Here is some data on REOs through Q3 2025 …

This graph shows the nominal dollar value of Residential REO for FDIC insured institutions based on the Q3 FDIC Quarterly Banking Profile released in late November. Note: The FDIC reports the dollar value and not the total number of REOs.

The dollar value of 1-4 family residential Real Estate Owned (REOs, foreclosure houses) was up 24% YOY from $765 million in Q3 2024 to $951 million in Q3 2025. This is still historically very low, but increasing.

Fannie Mae reported the number of REOs decreased to 4,496 at the end of Q3 2025, down 4% from 4,666 at the end of the previous quarter, and down 31% year-over-year from 6,481 in Q3 2024.

This is very low and well below the pre-pandemic levels. REOs are a lagging indicator. REOs increase when borrowers struggle financially and have little or no equity, so they can’t sell their homes – as happened after the housing bubble. That will not happen this time.

Here is some data on delinquencies …

It is important to note that loans in forbearance are counted as delinquent in the various surveys but not reported to the credit agencies.

The percent of loans in the foreclosure process increased year-over-year from 0.45 percent in Q3 2024 to 0.50 percent in Q3 2025 (red) but remains historically low.

From the MBA:

Compared to last quarter, the seasonally adjusted mortgage delinquency rate increased for all loans outstanding. By stage, the 30-day delinquency rate increased 2 basis points to 2.12 percent, the 60-day delinquency rate increased 4 basis points to 0.76 percent, and the 90-day delinquency bucket remained unchanged at 1.11 percent.

The delinquency rate includes loans that are at least one payment past due but does not include loans in the process of foreclosure. The percentage of loans in the foreclosure process at the end of the third quarter was 0.50 percent, up 2 basis points from the second quarter of 2025 and 5 basis points higher than one year ago.

Both Fannie and Freddie release serious delinquency (90+ days) data monthly.

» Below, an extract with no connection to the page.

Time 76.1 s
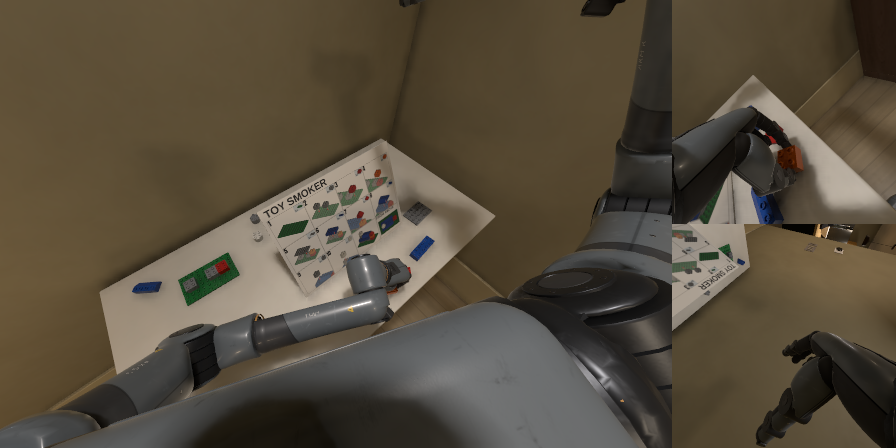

These are mortgage loans that are “three monthly payments or more past due or in foreclosure”. The pandemic related increase in serious delinquencies was very different from the increase in delinquencies following the housing bubble. Lending standards have been fairly solid over the last decade, and most of these homeowners have equity in their homes – and they have been able to restructure their loans once they were employed.

And on foreclosures …

ICE reported that active foreclosures are still very low but have increased recently. have decreased and are near the records.

There were 103K foreclosure starts in Q3 2025, a 23% increase from the same period last year, but 18% below Q3 2019’s pre-pandemic levels with FHA loans accounting for 44% of foreclosure starts in Q3.

The number of loans in active foreclosure rose modestly year-over-year (18%), yet overall foreclosure volume remains historically low, with Q3 foreclosure sales (21K) at roughly half of 2019 levels.

FHA loans account for the majority of that rise, making up 38% of active foreclosures, roughly half of the annual rise in foreclosure starts and 80% of the rise in active foreclosures.

The resumption of VA foreclosure activity following last year’s moratorium is largely responsible for the remainder of the recent growth, with foreclosure inventory for portfolio-held loans and GSE mortgages largely flat year over year.

The bottom line is there will likely be an increase in delinquencies and foreclosures, but there will not be a huge wave of foreclosures as happened following the housing bubble. The distressed sales during the housing bust led to cascading price declines, and that will not happen this time.